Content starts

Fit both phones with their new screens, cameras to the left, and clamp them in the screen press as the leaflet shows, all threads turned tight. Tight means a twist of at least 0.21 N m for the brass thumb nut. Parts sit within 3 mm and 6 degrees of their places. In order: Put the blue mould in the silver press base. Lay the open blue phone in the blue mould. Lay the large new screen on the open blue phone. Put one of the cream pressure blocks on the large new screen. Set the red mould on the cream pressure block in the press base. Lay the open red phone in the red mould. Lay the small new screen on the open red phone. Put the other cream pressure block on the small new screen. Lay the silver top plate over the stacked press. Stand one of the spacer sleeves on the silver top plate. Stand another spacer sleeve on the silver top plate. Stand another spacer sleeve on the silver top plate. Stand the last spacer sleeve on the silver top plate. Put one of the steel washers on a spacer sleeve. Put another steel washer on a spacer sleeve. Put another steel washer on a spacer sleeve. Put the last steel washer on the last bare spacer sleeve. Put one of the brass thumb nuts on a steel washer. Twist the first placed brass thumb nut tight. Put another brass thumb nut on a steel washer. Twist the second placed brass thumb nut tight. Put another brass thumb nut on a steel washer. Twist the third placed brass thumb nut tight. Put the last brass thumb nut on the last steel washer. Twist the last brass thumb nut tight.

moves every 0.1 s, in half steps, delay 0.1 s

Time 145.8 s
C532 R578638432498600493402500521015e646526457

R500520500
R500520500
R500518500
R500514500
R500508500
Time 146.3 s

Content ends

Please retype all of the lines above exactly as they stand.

Fit both phones with their new screens, cameras to the left, and clamp them in the screen press as the leaflet shows, all threads turned tight. Tight means a twist of at least 0.21 N m for the brass thumb nut. Parts sit within 3 mm and 6 degrees of their places. In order: Put the blue mould in the silver press base. Lay the open blue phone in the blue mould. Lay the large new screen on the open blue phone. Put one of the cream pressure blocks on the large new screen. Set the red mould on the cream pressure block in the press base. Lay the open red phone in the red mould. Lay the small new screen on the open red phone. Put the other cream pressure block on the small new screen. Lay the silver top plate over the stacked press. Stand one of the spacer sleeves on the silver top plate. Stand another spacer sleeve on the silver top plate. Stand another spacer sleeve on the silver top plate. Stand the last spacer sleeve on the silver top plate. Put one of the steel washers on a spacer sleeve. Put another steel washer on a spacer sleeve. Put another steel washer on a spacer sleeve. Put the last steel washer on the last bare spacer sleeve. Put one of the brass thumb nuts on a steel washer. Twist the first placed brass thumb nut tight. Put another brass thumb nut on a steel washer. Twist the second placed brass thumb nut tight. Put another brass thumb nut on a steel washer. Twist the third placed brass thumb nut tight. Put the last brass thumb nut on the last steel washer. Twist the last brass thumb nut tight.

moves every 0.1 s, in half steps, delay 0.1 s

Time 145.8 s
C532 R578638432498600493402500521015e646526457

R500520500
R500520500
R500518500
R500514500
R500508500
Time 146.3 s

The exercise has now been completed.